In the summer of 1984, the fastest swimmers on earth competed for Olympic gold in a venue called the McDonald's Olympic Swim Stadium, because McDonald's had paid to build it. The cyclists raced in a velodrome funded by 7-Eleven. Those were the only two venues constructed for the Los Angeles Games — an Olympics nobody else on earth had wanted to host, rescued by private money, that ended up turning a $232.5 million profit and inventing the commercial model every major sporting event has run on since. FIFA was among the first to copy it.
Forty-two years later, the world's biggest tournament kicks off on American soil, and the model is coming home for its most ambitious upgrade yet. The World Cup that opens today at the Estadio Azteca will generate somewhere between $11 and $15 billion. Behind that number sits a decade of FIFA rebuilding what a World Cup actually sells — and a handful of brands that have stopped behaving like sponsors at all.
What a World Cup used to sell
For most of its history, the commercial layer of a World Cup was easy to describe because you could see all of it from your sofa: perimeter boards, broadcast bumpers, a swoosh or three stripes on the kits. Brands paid extraordinary sums to stand at the edges of the thing people had actually come for, and the arrangement suited everyone — the game stayed the product, and commerce stayed an attachment.
Qatar 2022 was the high-water mark of that model.

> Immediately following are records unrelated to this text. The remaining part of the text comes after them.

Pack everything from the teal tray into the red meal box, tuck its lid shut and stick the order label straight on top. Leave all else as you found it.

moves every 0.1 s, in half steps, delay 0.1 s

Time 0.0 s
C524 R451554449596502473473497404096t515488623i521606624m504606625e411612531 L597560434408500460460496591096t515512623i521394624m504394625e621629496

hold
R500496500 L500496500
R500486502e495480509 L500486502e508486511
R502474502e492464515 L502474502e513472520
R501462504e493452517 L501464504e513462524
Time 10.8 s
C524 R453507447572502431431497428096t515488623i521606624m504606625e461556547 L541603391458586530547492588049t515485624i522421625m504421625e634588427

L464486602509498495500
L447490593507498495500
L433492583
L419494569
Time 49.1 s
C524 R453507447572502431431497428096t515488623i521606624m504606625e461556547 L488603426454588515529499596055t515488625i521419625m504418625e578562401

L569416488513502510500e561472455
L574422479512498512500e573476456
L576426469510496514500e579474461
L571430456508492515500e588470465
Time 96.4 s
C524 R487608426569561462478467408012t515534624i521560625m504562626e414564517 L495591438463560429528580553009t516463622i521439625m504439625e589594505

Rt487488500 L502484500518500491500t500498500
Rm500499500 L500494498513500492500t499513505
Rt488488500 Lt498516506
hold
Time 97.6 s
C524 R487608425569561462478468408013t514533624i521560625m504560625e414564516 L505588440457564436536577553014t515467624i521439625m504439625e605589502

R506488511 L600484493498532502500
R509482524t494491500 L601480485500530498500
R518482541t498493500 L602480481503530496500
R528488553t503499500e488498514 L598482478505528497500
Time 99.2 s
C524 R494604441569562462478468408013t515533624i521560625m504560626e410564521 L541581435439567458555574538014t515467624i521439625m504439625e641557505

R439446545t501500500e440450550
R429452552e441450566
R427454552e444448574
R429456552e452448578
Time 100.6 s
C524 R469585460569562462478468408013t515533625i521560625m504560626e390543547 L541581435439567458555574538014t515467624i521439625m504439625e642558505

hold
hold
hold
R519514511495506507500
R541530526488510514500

The cycle generated $7 billion, a record at the time, and FIFA ran it the way it always had: sell the rights, sell the boards, and hand the most valuable layer of all — the hospitality suites, the curated proximity to the pitch that corporations pay fortunes for — to third-party operators. That last decision earned FIFA $950 million and cost it considerably more, though it would take one more tournament for the size of the mistake to become visible.
That eleven-to-fifteen-billion projection is real money and real consensus: sports economists writing independently for The Conversation and Fortune both landed in the same range this spring. The conservative reading is a 57% increase on Qatar; the realistic one is closer to double. A number that large doesn't come from doing the old model harder. It comes from rebuilding the asset underneath it.

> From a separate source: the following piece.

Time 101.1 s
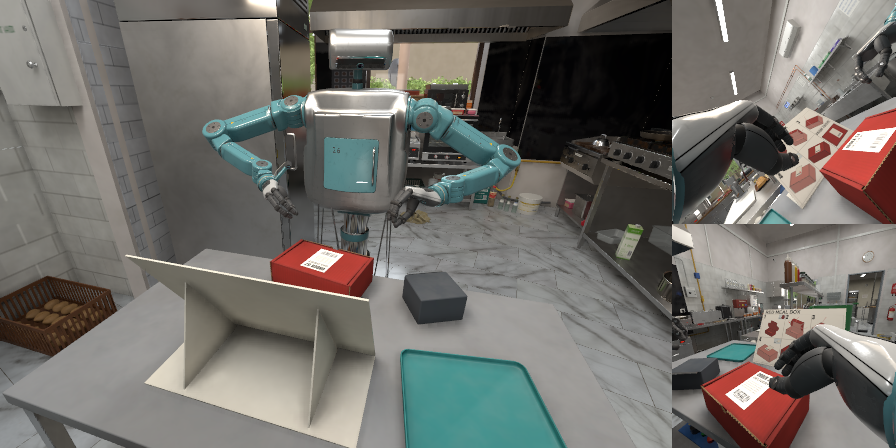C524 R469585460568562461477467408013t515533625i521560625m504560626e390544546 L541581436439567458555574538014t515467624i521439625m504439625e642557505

Expansion was never about the football
When FIFA announced that 2026 would grow from 32 teams to 48, spread across the United States, Mexico and Canada, the public story was romance. And the romance is real — Cape Verde, Jordan and Curaçao will all play at a World Cup for the first time this month, and Curaçao, population roughly 156,000, is the smallest nation ever to qualify. More places at the table, and more fans who can drive to a match instead of flying across an ocean.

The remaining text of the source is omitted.